- Born: Thomas Burke Bishop, Jr. United States
- Occupations: Writer, songwriter, educator (former)
- Years active: 2005–present
- Notable work: Something Gorgeous, A Thousand Eyes, The Cold Last Swim, Buddha Was a Cowboy
- Awards: Naropa University's President's Award (2008) Sidewise Award Finalist (2020) Chanticleer Mark Twain Book Award Finalist (2022)

= Junior Burke =

American songwriter

}

Thomas Burke Bishop, Jr., known professionally as Junior Burke, is an American fiction writer, songwriter and (former) educator.

==Fiction==

Junior Burke's debut novel, "Something Gorgeous" was published in 2005.

In 2005, Burke founded the online literary journal, Not Enough Night and served as Executive Editor until he chose to discontinue publication in 2014. Two of the interviews Burke conducted for the journal were reprinted: Edward Sanders in "Beats at Naropa" (2009) and "Conversations With Gary Snyder" (2017).

"A Thousand Eyes", an eco-horror novel, was published in 2018 in the UK and US by Cosmic Egg Books, an imprint of John Hunt Ltd.

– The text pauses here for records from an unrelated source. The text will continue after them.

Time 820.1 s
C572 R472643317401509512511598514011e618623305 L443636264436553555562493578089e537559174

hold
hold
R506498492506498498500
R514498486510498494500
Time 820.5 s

In 2020, "The Cold Last Swim" was published by Gibson House Press, one of five finalists for a Sidewise Award, the annual prize for works of Alternate History.

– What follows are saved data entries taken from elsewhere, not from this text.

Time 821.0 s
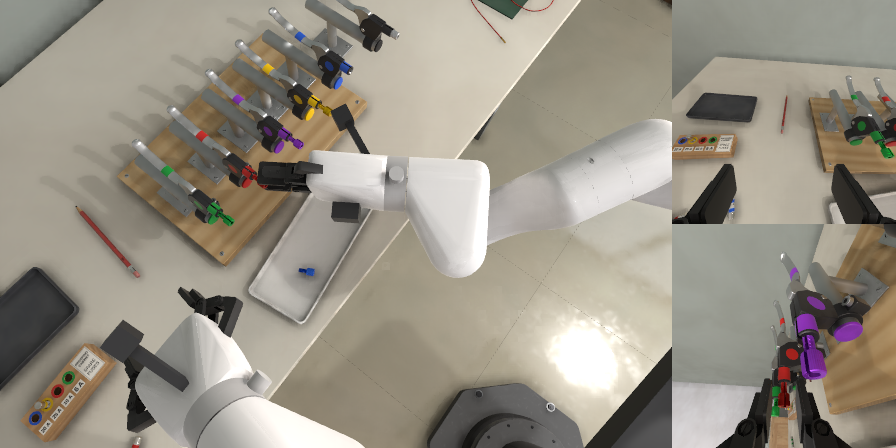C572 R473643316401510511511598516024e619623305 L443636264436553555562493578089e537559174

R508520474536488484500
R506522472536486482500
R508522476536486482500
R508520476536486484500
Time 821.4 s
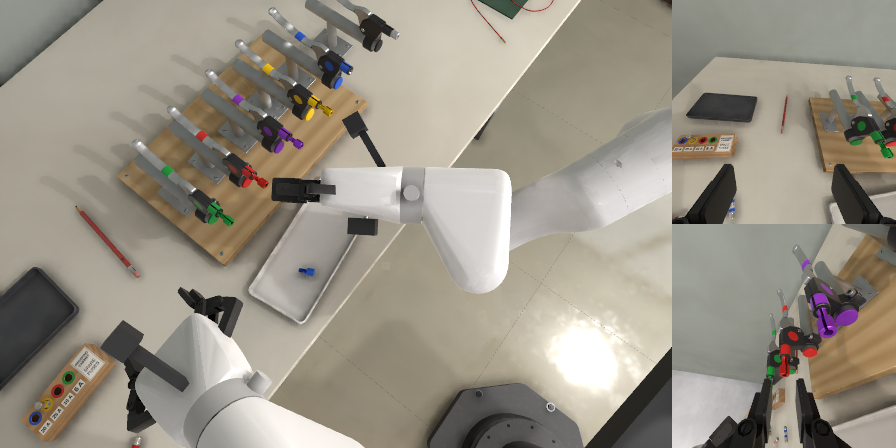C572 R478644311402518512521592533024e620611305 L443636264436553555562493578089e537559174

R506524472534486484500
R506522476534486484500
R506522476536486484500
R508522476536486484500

The short story "The Evan Price Signature Model" was included in the May 2021 anthology "Collectibles" edited by Lawrence Block, published by Subterranean Press.

Burke's novel, "Buddha Was a Cowboy", was published by Gibson House Press in September 2022 and was a finalist for the Chanticleer International Mark Twain Book Award in the category of Humor and Satire.

==Songwriter==

Junior Burke's original recordings include "While You Were Gone" (2007) "Spot of Time" (2018) and the EP "Nothin' But" (2021). He also contributed selections to the compilations “Harry’s House” Volumes I (2012) and II (2014)

==Educator==

In 2002, for Naropa University, Burke designed and implemented a highly successful low residency MFA degree in Creative Writing. After three years of directing that program, he was tapped to be Chair of Naropa's Jack Kerouac School of Disembodied Poetics in Boulder, Colorado, serving from January 2006 to June 2010. In May 2008, Burke was the recipient of Naropa's President's Award for "extraordinary dedication and service" throughout that academic year. He remained at Naropa until 2020, at which time he informed the university he would no longer be serving on its faculty, deciding to focus exclusively on creative writing.